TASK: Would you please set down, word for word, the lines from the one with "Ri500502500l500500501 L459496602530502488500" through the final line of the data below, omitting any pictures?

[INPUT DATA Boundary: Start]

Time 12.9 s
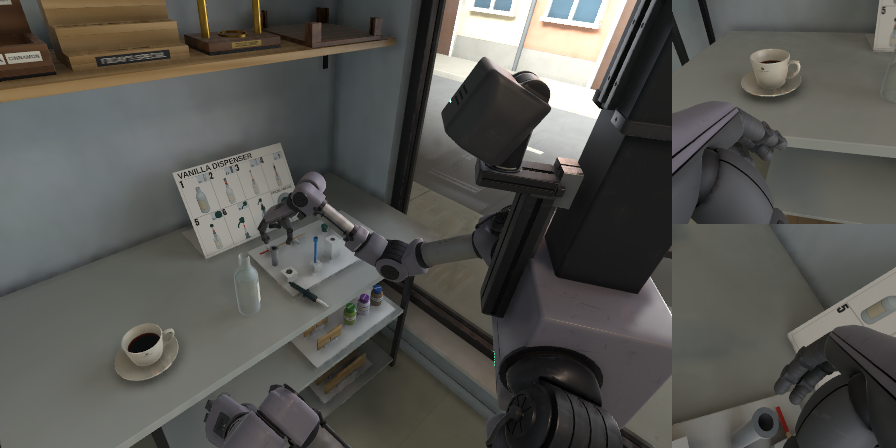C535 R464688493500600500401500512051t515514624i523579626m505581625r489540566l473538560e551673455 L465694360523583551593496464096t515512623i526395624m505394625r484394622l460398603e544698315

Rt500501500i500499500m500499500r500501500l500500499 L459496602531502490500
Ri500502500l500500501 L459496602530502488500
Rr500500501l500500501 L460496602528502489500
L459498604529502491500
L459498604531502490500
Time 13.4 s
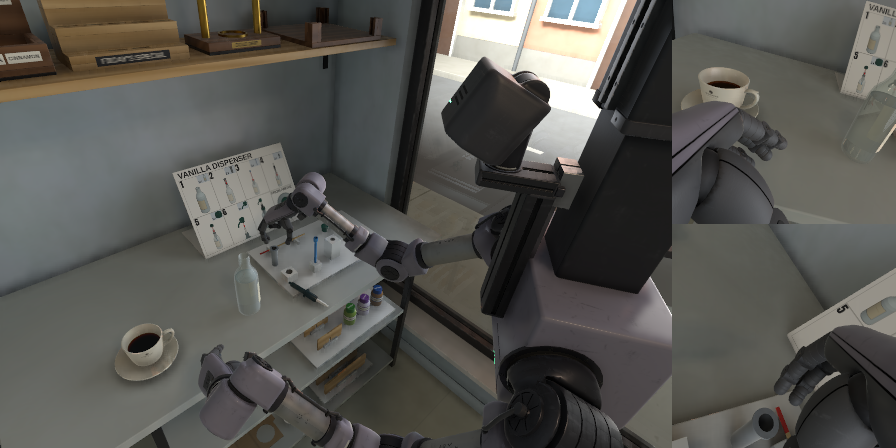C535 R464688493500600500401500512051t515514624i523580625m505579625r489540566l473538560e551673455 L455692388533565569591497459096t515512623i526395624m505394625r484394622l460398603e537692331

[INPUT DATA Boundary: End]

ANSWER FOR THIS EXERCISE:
Ri500502500l500500501 L459496602530502488500
Rr500500501l500500501 L460496602528502489500
L459498604529502491500
L459498604531502490500
Time 13.4 s
C535 R464688493500600500401500512051t515514624i523580625m505579625r489540566l473538560e551673455 L455692388533565569591497459096t515512623i526395624m505394625r484394622l460398603e537692331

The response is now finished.